In August 1898, sportswriter and baseball manager Horace Fogel began the formation of the National Basketball League. The league began with six teams; three clubs from Philadelphia (Pennsylvania Bicycle Club, the Hancock Athletic Club, and the Germantown Club), and three dominant YMCA teams from New Jersey that were kicked out of the AAU (Millville Glass Blowers, Camden Electrics, and Trenton Nationals). The league expanded to eighteen teams in three divisions by October, but shrunk back down to six by the first game.

The league debuted on December 1, 1898, with a game between the Trenton Nationals and the Hancock Athletic Association at Textile Hall in Philadelphia's Kensington neighborhood. The Nationals rallied in the second half to win 21–19 in front of 900 fans. By New Year's Eve, Germantown and Hancock had both dropped out of the league. In March 1899, three players were suspended after playing in an exhibition game, which was a breach of contract. The Trenton Nationals, coached by Fred Cooper and led by early stars Al Cooper, Harry Stout, and Gus Endebrock, won the league's first championship with a record of 18-2.

== 1899-1902 ==
The beginning of the 1899-00 season was unstable for the NBL. All but two teams (the Trenton Potters and Camden Electrics) had left the league in the offseason, with Millville joining the Interstate League. The league scrambled to find new teams in time for the season, picking up the Bristol Pile Drivers, Chester, and the dominant 23rd Street Wanderers. The Pennsylvania Bicycle Club also rejoined the league. Trenton continued to dominate into the 1899-00 season, even with the Wanderers in the league. In January, Millville rejoined the NBL after negotions by Peter Wurfflein, a Philadelphia newspaper editor. Due to this, the NBL split the season in two, naming Trenton the champions of the first half.

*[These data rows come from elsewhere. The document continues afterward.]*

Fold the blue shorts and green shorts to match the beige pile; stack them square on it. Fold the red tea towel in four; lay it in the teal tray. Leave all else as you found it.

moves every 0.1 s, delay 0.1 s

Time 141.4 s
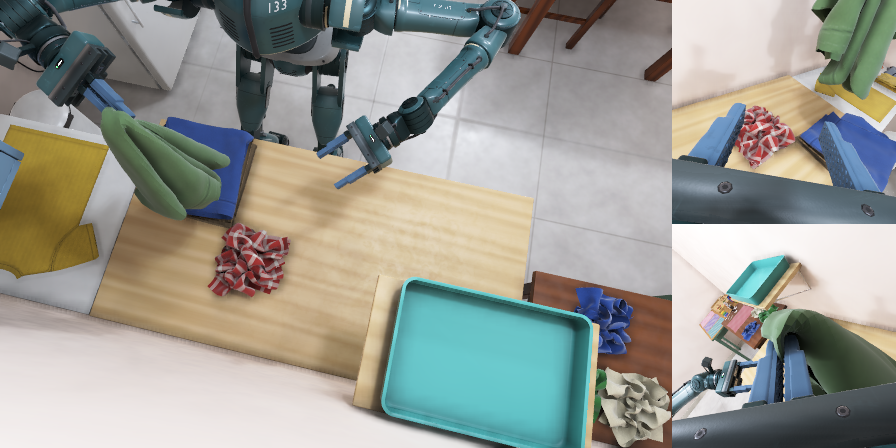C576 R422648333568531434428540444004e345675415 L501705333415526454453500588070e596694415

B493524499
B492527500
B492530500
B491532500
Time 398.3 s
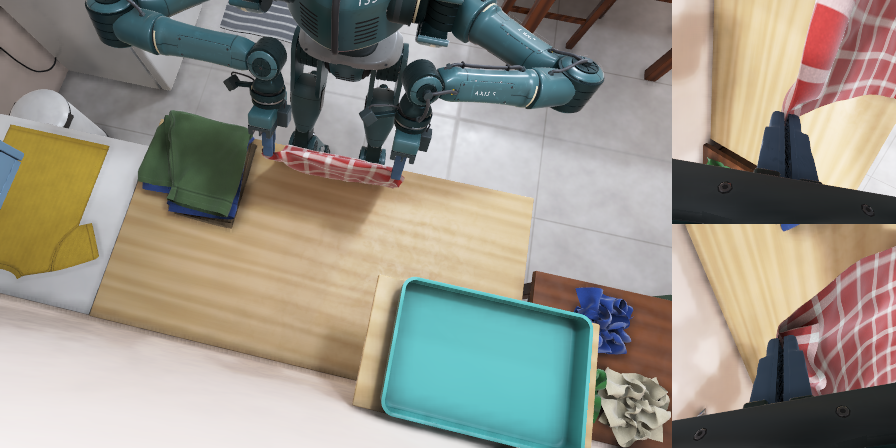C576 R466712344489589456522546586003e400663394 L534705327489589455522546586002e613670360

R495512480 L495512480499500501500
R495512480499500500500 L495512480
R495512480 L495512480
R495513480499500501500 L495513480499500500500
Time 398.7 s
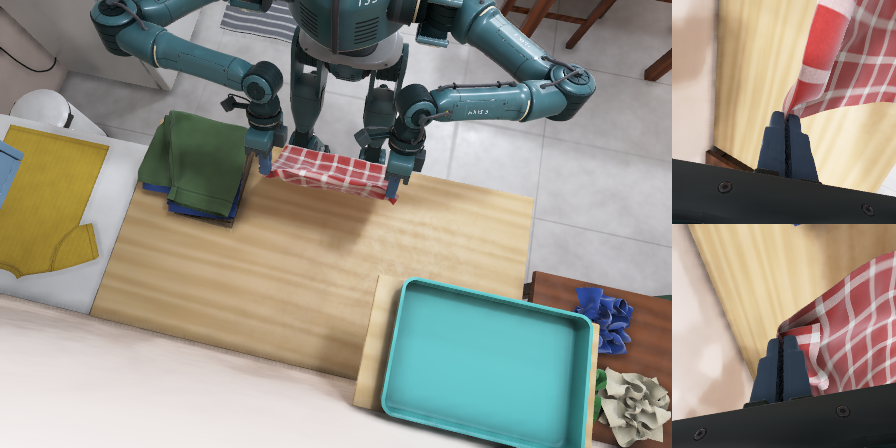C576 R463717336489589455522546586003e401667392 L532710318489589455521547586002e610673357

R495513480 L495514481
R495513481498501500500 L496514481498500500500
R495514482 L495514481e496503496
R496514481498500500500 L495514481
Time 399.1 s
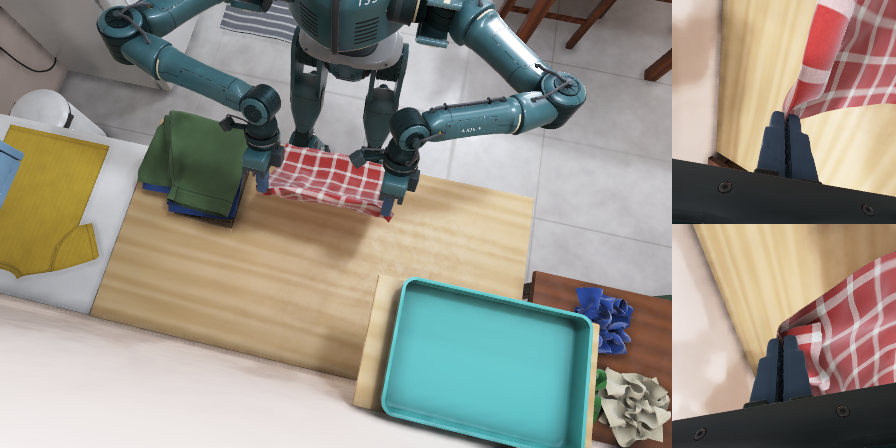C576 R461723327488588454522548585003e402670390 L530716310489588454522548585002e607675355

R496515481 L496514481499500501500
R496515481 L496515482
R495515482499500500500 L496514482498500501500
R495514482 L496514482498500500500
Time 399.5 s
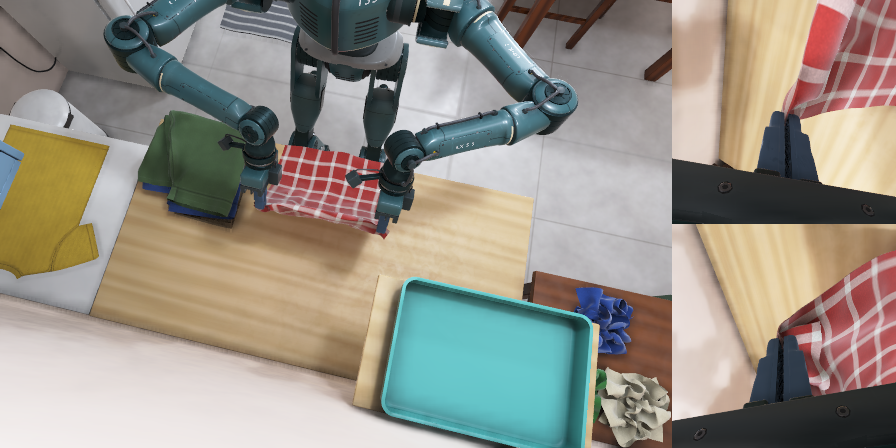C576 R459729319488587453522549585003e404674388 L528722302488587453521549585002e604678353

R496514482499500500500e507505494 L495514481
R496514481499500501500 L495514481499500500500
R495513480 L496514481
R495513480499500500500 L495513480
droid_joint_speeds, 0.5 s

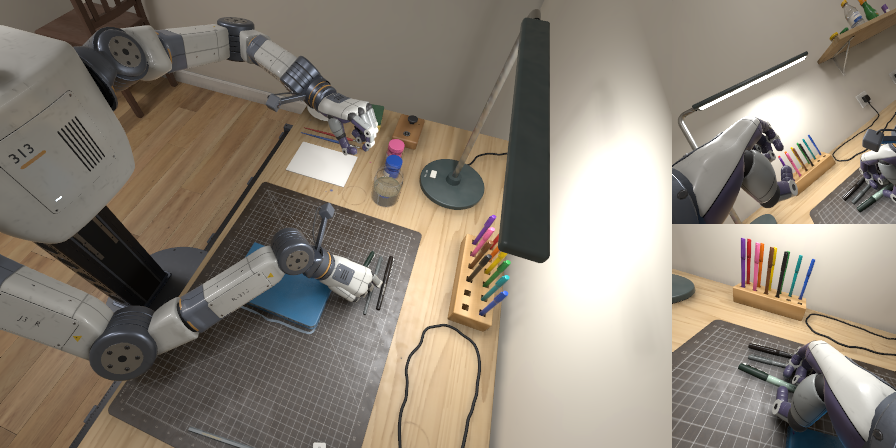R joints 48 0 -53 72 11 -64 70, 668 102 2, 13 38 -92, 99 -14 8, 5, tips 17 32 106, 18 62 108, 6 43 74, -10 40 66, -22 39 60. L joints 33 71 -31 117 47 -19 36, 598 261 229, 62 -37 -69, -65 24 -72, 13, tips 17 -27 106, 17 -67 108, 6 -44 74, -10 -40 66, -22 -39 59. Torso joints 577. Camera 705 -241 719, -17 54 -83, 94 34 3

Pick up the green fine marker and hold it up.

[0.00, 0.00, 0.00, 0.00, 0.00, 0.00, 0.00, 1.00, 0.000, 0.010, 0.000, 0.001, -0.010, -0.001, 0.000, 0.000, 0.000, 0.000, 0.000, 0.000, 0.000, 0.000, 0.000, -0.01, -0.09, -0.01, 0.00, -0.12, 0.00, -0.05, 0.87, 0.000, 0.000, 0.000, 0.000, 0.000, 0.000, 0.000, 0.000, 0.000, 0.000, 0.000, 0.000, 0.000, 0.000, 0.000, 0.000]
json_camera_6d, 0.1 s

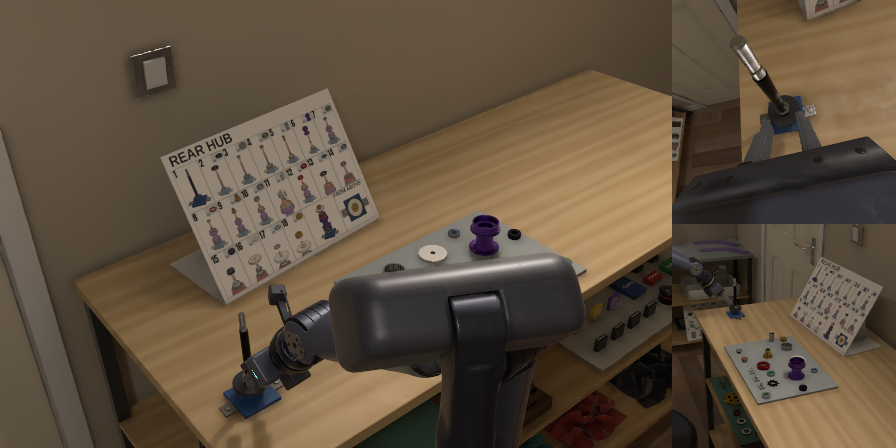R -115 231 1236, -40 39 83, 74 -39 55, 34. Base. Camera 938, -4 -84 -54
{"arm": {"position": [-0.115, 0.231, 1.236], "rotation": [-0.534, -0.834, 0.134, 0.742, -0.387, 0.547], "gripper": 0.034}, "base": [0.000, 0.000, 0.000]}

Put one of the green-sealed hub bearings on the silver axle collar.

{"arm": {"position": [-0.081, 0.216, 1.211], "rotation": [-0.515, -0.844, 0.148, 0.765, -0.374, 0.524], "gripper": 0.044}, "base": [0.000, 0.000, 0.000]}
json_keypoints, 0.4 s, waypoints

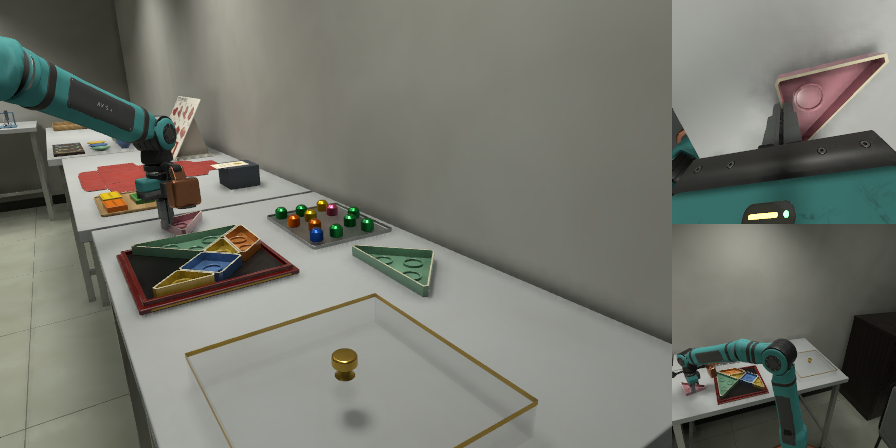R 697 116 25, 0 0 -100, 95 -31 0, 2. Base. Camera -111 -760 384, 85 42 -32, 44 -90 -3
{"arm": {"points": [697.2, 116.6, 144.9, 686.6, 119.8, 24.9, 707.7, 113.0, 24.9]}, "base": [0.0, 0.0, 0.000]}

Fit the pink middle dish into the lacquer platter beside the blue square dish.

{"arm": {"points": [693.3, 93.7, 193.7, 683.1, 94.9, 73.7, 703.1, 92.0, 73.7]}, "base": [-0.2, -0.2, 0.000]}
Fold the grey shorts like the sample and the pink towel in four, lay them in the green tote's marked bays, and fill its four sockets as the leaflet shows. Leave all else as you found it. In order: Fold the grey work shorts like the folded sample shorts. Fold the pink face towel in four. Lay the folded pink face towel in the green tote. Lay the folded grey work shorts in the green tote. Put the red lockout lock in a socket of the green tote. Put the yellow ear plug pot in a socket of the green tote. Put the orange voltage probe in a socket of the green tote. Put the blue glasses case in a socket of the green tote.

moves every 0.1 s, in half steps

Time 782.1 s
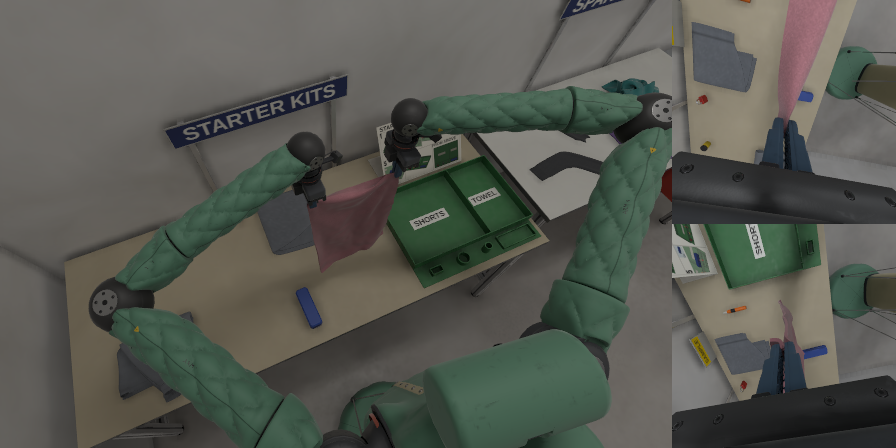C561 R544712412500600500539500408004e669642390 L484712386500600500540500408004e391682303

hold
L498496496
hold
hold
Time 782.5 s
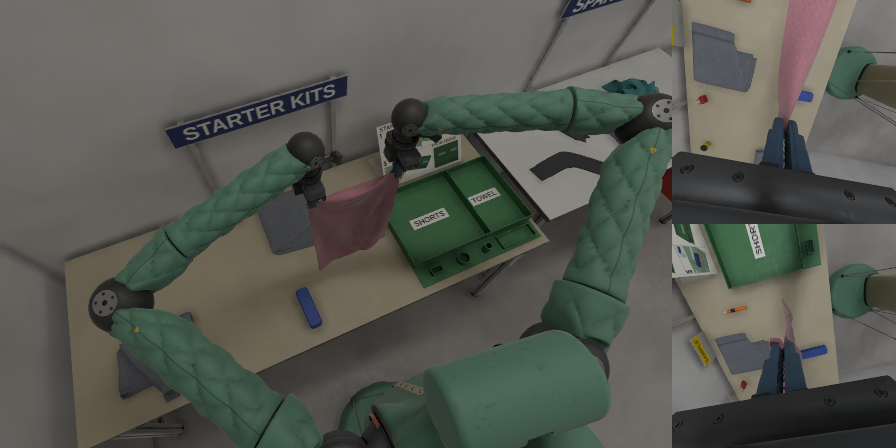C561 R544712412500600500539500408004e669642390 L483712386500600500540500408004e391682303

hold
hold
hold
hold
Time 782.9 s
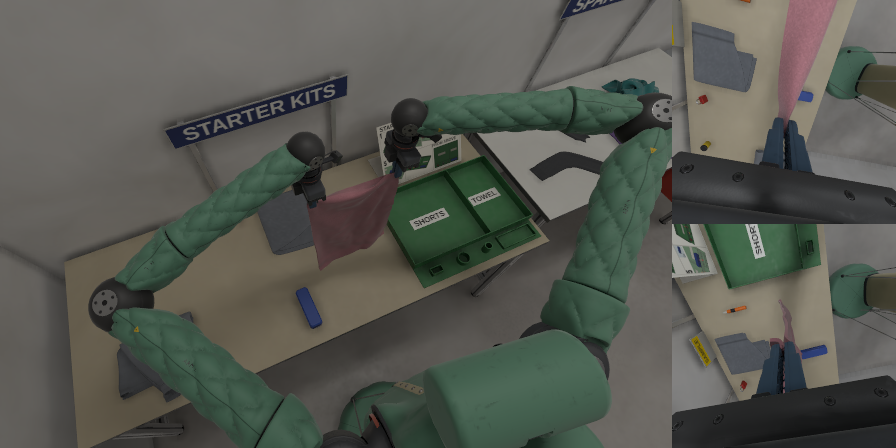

In the second half of the season, Trenton's team became dysfunctional after feuds between Harry Stout and his teammates. The Wanderers suffered from the fatigue of being on the road, as they were the only New York team in the league. They also lost star player Sandy Shields, as he left to take a position as a coach in Homestead. Due to these factors, as well as the efforts of Firman Reeves and Walter Barber, the Millville Glass Blowers were able to get ahead in the league. They tied with the Potters in for the highest record in the league after a 15-3 blowout. This led Fogel to leave the title of champion up to a tiebreaker match between the two teams. The first attempt at the match ended in an 18-13 Millville victory, but Fogel decided not to count it, as they allowed Electrics player Hilly Wallace to play for the Glass Blowers. Millville's players then stormed off the court in the makeup match to protest Fogel's decision. Finally, Trenton won another makeup match 22-19 against Millville to be named 1900 NBL Champions.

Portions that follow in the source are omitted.